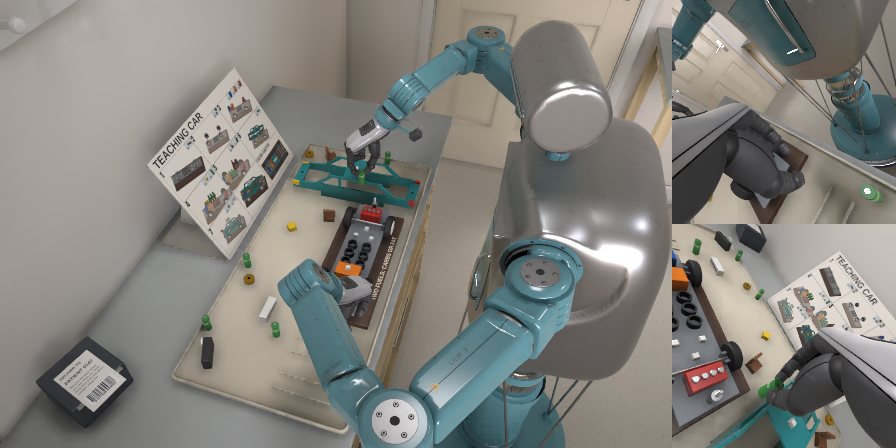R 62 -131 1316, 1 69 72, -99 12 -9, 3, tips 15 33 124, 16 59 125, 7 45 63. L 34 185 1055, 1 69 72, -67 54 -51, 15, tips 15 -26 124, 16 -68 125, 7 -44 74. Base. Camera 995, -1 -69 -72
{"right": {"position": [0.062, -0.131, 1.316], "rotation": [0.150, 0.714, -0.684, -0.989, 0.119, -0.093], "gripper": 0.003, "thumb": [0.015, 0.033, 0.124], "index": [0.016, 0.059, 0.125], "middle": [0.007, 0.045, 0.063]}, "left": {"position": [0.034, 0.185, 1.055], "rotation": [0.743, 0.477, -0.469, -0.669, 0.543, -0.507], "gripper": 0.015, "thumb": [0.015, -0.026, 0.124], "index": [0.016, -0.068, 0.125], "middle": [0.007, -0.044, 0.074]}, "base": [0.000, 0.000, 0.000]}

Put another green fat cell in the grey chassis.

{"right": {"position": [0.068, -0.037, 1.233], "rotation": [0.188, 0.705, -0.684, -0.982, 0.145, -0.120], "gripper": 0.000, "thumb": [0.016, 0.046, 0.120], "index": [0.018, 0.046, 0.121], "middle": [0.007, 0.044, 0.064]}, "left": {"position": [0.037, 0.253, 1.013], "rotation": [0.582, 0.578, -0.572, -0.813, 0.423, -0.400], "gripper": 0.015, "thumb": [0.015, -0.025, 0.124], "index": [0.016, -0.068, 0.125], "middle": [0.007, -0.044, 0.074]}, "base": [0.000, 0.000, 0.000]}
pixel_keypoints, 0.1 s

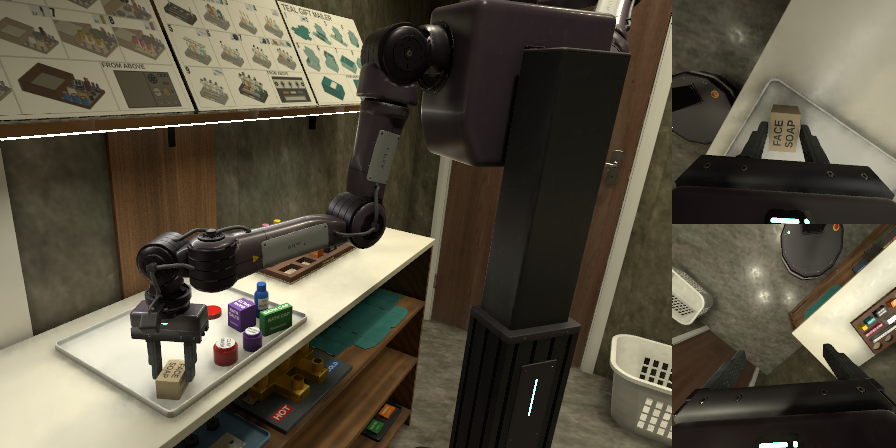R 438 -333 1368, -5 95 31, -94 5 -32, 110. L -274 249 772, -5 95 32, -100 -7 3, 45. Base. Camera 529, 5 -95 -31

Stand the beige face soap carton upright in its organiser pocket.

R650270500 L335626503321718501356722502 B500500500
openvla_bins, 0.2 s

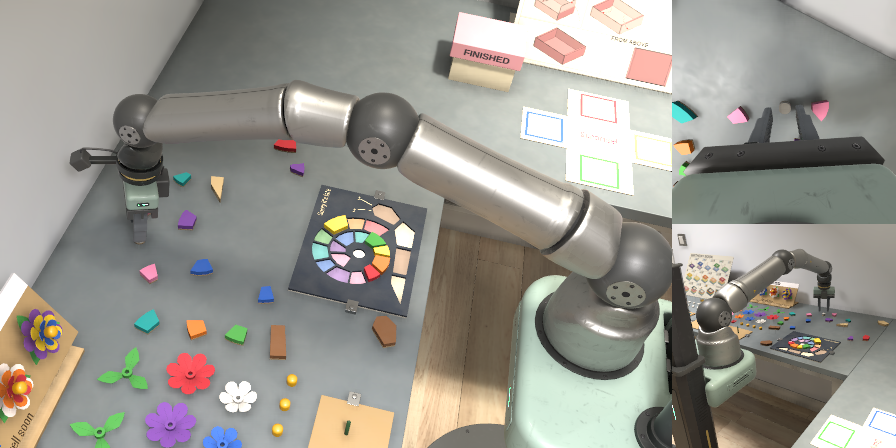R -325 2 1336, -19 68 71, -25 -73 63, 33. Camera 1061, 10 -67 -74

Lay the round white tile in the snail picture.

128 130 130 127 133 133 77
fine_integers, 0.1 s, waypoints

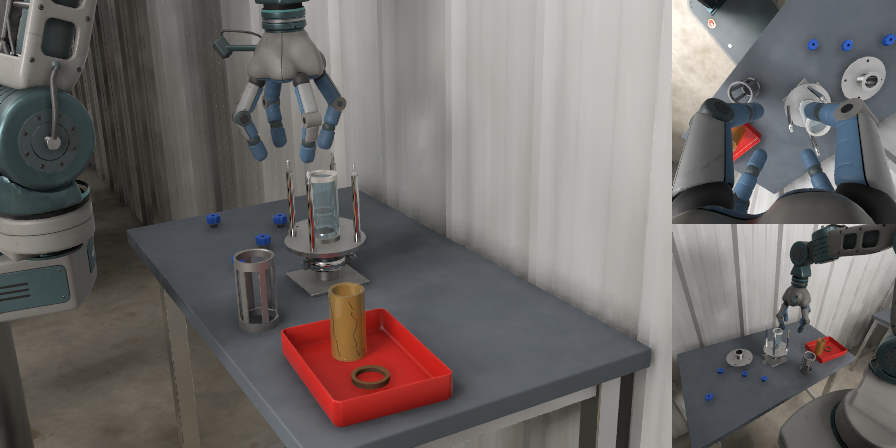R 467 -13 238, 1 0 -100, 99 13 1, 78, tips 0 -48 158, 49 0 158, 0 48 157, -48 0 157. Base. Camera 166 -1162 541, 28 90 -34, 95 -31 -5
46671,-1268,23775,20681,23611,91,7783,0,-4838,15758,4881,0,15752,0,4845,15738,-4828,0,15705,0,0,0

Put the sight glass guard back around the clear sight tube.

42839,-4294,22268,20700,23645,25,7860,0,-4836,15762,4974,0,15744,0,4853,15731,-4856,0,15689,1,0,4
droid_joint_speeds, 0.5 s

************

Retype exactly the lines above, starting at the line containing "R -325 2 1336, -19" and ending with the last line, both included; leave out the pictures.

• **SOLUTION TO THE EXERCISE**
R -325 2 1336, -19 68 71, -25 -73 63, 33. Camera 1061, 10 -67 -74

Lay the round white tile in the snail picture.

128 130 130 127 133 133 77
fine_integers, 0.1 s, waypoints

R 467 -13 238, 1 0 -100, 99 13 1, 78, tips 0 -48 158, 49 0 158, 0 48 157, -48 0 157. Base. Camera 166 -1162 541, 28 90 -34, 95 -31 -5
46671,-1268,23775,20681,23611,91,7783,0,-4838,15758,4881,0,15752,0,4845,15738,-4828,0,15705,0,0,0

Put the sight glass guard back around the clear sight tube.

42839,-4294,22268,20700,23645,25,7860,0,-4836,15762,4974,0,15744,0,4853,15731,-4856,0,15689,1,0,4
droid_joint_speeds, 0.5 s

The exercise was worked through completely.